If storage capacity increases abnormally without a corresponding increase in upload requests, this is generally caused by a delete problem. In such a case, check for the following two factors:
- When the client application uses a specific process to regularly delete storage objects
to free up space: The investigation processes for this request are as follows:
- Check if the valid request rate has decreased, because a failed delete request may cause storage objects to fail to be deleted as expected.
- Find the specific cause for the decrease in the valid request rate by looking at the error types of the requests. Then, you can combine the specific client logs to see the detailed error information (for example, the STS temporary token used to free up storage space may have expired).
- When the client sets a LifeCycle to delete storage objects: Use the console or an API to check that the current bucket LifeCycle value is the same as before. If not, modify the configuration and use the server log recorded by the logging function to find information on the previous modification of this value. If the LifeCycle is normal but inactive, contact an OSS system administrator to help identify the problem.
If the Troubleshooting section did not cover your problem, use one of the following methods to diagnose and troubleshoot the problem.
- View the OSS monitoring service, to see if there have been any changes compared to the expected baseline behavior.
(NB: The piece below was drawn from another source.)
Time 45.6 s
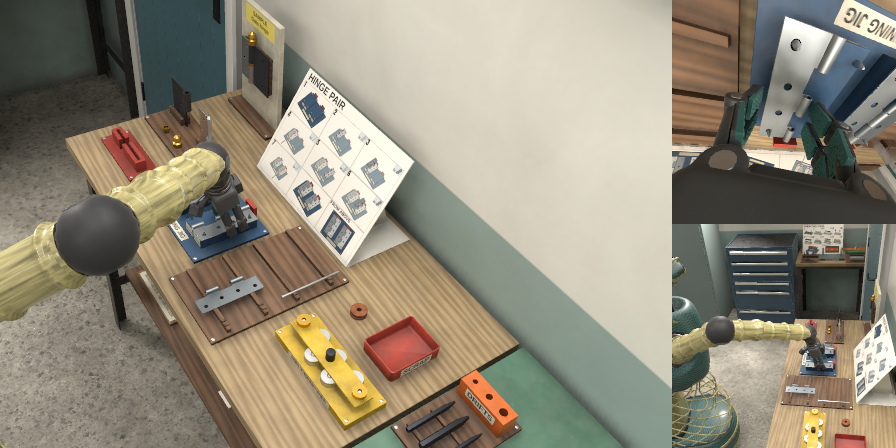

Using the monitoring view, you may be able to determine if this problem is temporary or permanent and which storage operations are affected.
- The monitoring information can help you search the server log data recorded by the logging function, to find information on any errors that may have occurred when the problem started. This information may be able to help you find and solve the problem.
- If the information in the server log is insufficient, use the client long to investigate the client application, or use a network tool such as Wireshark to check your network for problems.